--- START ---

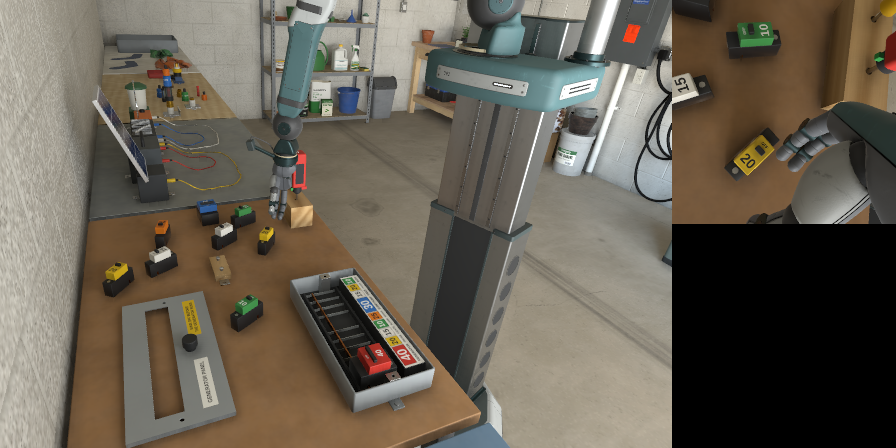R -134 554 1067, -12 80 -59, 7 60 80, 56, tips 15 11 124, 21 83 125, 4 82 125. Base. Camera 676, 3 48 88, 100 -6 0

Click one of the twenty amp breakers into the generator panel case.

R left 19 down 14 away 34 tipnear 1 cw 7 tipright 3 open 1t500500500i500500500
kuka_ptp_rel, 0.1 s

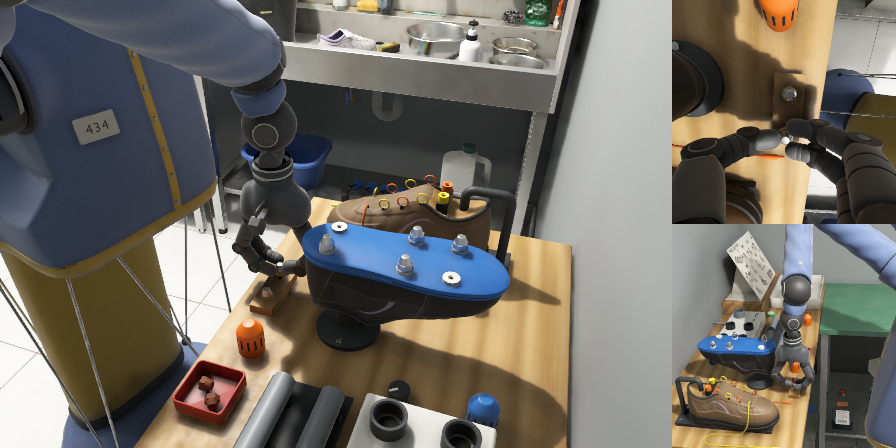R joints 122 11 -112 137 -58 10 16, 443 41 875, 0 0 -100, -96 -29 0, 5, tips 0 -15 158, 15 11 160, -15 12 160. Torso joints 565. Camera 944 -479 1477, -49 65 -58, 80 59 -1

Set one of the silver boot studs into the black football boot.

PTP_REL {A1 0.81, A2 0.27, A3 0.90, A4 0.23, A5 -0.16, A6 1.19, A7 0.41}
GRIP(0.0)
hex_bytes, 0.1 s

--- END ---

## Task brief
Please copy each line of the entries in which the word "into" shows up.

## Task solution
Click one of the twenty amp breakers into the generator panel case.
Set one of the silver boot studs into the black football boot.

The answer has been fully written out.